Socrates, prodded by the impatient and defiant Dan, gives the boy a series of tasks and lessons. The central concept of "Soc's" philosophy is this: that one must live entirely in the present moment. Other ideas include the related notion that at no time is "nothing going on" and the idea that an appropriate time exists for fighting and another for abstaining from violence. These lessons are conveyed through practical lessons, long contemplation, and one spectacular mystical experience. Dan gradually learns to appreciate every moment; to view the journey toward a goal as more meaningful and significant than the attainment; to pay attention to that which he is doing - thus increasing his gymnastic prowess; and (to a slightly lesser extent) control himself. Throughout the lesson, Dan learns virtually nothing about his mentor, other than the philosophy, Socrates' belief that service is the most noble action possible (hence his choice to work as a car serviceman), and the presence of another protégé.

This protégé, a woman of Dan's own age named Joy, has learned and integrated Socrates' philosophy into her life, to the extent that she seems as wise as Socrates himself. Dan attempts to ask her for information regarding Socrates, but receives little. Joy treats Dan indulgently, though she evidently respects him.

One day, Dan drives recklessly, and his motorcycle collides with a car that ran a red light, causing his right femur bone to shatter. He is rushed to a hospital, where a metal bar is placed in his leg to maintain its integrity. As a result, his gymnastic coach believes that Dan cannot compete in the National competition. Dan, hurt by this lack of faith, recovers from the injury and resumes his training under Socrates' tutelage. Eventually, he is restored to full health and strength, while his coordination improves and his mind is set entirely on the present moment. He competes in the U.S. Trials for the Olympics and achieves a victory.

Slightly before the competition, Dan diverts the bus he is riding to Socrates' station, only to find that Socrates has vanished without a trace. At the arena, he attempts to teach his teammate Tommy what he has learned, but fails due to Tommy's emotional insecurity and lack of comprehension. Dan then is called upon for his turn to perform on the still rings.
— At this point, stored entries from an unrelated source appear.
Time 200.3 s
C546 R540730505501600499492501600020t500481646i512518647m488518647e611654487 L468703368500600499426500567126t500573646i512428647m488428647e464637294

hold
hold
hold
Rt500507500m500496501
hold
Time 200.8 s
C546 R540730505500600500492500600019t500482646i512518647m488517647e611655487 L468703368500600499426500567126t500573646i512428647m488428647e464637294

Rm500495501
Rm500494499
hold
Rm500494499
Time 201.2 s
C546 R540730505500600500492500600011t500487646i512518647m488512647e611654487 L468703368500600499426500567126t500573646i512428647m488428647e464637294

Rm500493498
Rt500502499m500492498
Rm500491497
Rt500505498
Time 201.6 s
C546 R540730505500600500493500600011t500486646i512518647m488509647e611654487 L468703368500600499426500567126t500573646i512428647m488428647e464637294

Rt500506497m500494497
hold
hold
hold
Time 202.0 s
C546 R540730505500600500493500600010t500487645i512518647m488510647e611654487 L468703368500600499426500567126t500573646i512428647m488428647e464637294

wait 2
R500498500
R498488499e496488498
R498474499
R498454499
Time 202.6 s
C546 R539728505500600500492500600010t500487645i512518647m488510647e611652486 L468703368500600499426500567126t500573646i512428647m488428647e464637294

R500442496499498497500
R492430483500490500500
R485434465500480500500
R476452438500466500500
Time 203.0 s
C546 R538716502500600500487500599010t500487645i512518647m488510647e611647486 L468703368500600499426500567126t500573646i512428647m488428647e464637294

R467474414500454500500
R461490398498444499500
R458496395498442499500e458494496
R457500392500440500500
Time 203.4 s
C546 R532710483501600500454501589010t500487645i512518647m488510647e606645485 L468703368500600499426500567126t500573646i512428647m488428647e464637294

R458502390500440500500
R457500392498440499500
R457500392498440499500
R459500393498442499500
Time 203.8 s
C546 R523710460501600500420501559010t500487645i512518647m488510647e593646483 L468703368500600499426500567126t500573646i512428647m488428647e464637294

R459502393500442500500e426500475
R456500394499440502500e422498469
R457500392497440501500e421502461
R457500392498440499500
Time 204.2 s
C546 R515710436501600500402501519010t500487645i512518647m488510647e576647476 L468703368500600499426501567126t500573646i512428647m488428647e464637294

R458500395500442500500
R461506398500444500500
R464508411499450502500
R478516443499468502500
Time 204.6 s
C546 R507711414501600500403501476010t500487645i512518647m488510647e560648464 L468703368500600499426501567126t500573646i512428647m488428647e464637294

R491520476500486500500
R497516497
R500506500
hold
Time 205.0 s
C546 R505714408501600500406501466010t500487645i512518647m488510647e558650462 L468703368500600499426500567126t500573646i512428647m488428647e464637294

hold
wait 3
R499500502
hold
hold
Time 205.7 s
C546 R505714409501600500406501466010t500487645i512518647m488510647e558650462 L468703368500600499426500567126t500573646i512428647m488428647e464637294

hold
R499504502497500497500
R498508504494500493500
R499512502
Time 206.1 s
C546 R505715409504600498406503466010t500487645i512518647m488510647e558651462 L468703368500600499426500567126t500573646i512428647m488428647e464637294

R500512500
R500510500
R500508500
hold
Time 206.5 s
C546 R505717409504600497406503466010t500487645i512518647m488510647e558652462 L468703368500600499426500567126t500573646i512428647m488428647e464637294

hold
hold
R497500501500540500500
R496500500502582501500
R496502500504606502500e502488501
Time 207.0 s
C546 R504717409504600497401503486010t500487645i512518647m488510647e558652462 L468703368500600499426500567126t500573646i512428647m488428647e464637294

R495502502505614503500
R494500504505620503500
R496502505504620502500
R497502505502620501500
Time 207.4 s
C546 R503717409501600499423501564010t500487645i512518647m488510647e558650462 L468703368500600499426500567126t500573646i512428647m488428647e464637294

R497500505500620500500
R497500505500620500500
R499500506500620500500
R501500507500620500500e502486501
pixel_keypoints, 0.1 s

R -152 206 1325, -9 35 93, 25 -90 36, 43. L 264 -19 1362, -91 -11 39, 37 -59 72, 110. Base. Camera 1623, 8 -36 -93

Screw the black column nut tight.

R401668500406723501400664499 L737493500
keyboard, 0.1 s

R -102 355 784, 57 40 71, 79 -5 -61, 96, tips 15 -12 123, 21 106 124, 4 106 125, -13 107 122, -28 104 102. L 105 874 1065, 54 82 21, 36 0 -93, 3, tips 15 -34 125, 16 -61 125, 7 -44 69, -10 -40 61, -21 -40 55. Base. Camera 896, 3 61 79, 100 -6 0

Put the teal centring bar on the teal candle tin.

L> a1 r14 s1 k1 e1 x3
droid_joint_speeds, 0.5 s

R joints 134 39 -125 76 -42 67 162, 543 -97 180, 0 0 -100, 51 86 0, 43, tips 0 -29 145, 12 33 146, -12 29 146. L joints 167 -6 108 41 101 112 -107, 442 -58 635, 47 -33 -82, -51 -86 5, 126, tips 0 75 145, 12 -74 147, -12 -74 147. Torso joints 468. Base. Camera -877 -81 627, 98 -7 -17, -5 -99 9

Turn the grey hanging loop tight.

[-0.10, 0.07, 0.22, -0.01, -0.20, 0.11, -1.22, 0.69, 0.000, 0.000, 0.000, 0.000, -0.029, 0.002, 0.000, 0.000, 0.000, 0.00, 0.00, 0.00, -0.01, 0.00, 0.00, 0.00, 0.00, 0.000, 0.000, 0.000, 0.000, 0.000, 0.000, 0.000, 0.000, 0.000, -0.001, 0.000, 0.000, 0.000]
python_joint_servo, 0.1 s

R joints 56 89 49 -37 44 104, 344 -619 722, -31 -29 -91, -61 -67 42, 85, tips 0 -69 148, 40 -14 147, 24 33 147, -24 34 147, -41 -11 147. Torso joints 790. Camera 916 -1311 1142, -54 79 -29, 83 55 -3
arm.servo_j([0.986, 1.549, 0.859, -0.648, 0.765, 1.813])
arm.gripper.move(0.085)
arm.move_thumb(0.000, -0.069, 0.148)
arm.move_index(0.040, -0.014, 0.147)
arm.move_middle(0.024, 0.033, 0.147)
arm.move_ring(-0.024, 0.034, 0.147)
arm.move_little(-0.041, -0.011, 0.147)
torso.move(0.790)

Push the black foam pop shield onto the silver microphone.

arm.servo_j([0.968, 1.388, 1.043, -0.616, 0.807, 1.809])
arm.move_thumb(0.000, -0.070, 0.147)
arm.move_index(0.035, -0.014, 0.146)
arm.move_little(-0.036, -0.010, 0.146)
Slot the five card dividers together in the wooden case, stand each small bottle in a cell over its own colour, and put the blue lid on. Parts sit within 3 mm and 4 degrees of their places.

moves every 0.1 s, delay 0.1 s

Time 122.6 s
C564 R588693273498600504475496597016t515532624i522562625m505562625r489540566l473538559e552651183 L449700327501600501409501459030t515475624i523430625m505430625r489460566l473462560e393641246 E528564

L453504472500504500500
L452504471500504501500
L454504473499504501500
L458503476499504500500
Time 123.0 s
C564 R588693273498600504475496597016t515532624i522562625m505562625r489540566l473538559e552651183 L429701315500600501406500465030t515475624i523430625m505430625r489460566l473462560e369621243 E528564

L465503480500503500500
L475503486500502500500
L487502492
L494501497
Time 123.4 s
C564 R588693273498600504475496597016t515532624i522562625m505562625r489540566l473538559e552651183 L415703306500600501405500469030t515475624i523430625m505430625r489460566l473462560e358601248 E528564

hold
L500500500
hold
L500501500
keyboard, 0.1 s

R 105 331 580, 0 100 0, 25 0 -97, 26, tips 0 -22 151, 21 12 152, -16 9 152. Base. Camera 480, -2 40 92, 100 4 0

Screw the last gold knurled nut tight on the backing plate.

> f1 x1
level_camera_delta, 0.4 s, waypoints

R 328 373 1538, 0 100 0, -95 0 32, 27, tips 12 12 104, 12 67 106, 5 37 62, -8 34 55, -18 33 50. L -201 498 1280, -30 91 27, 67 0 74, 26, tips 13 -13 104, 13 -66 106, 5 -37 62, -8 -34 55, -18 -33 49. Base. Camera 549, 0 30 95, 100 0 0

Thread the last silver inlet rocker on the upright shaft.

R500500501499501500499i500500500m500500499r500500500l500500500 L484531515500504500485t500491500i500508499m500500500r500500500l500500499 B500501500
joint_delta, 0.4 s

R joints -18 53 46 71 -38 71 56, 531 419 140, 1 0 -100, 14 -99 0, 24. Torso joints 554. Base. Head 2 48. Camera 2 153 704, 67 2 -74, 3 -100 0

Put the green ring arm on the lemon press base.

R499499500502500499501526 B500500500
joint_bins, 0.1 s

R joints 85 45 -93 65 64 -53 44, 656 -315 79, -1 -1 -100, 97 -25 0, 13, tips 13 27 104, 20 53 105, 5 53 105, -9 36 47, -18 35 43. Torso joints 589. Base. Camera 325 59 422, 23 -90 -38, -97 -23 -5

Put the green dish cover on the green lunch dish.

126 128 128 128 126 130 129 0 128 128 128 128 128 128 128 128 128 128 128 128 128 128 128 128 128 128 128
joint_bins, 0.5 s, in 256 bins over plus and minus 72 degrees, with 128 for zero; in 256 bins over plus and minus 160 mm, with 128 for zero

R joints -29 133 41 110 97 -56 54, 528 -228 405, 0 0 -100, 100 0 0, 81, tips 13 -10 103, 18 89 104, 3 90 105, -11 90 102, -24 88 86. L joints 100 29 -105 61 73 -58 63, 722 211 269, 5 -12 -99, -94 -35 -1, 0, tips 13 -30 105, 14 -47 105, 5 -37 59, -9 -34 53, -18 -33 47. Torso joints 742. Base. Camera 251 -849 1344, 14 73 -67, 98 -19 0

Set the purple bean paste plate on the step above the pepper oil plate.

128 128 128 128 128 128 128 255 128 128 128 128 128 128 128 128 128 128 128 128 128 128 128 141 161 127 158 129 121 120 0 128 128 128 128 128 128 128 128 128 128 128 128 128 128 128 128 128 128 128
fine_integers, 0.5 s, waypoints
While he does his routine, Dan performs flawlessly just like his previous tryouts. Moments before he completes his routine, Socrates is in his thoughts asking him three questions: "Where are you, Dan?" "Here." "What time is it?" "Now." "What are You?" "This Moment." Dan then performs triple consecutive flips, with the commentators frantically speaking and the judges staring at him in amazement. He then dismounts, and the rings swing outwards, eventually touching each other. The screen goes black, leaving his last moment unknown.

The postscript states that Dan and his Berkeley Gymnastics Team won their first National title. It is implied at the end, in a postscript appearing on screen, that Dan of the film and Dan the author of the book on which the film is based are one and the same. It is also stated that the latter Dan lives with his wife Joy.

==Cast==
- Scott Mechlowicz as Dan Millman
- Nick Nolte as Socrates "Soc"
- Amy Smart as Joy
- Tim DeKay as Coach Garrick
- Ashton Holmes as Tommy
- Paul Wesley as Trevor
- B. J. Britt as Kyle
- Agnes Bruckner as Susie
- Scott Caudill as Thug One (as Scott 'Jesic' Caudill)

==Production==
According to Nolte, “I’ve known this book since the late seventies. I had gone through the sixties with the peace movement, resistance of the war, civil rights. Millman had written this book about spiritual discovery in a novel. It was very open and readable and it appealed to a lot of people. At that time that it was offered to me, way, way back like 19 years ago I didn’t feel as close or the importance of the message in this piece as I do now.”

==Reception==
 Metacritic, which uses a weighted average, assigned the film a score of 40 out of 100, based on 23 critics, indicating "mixed or average" reviews.

Roger Ebert of the Chicago Sun-Times gave the film two and a half out of four stars.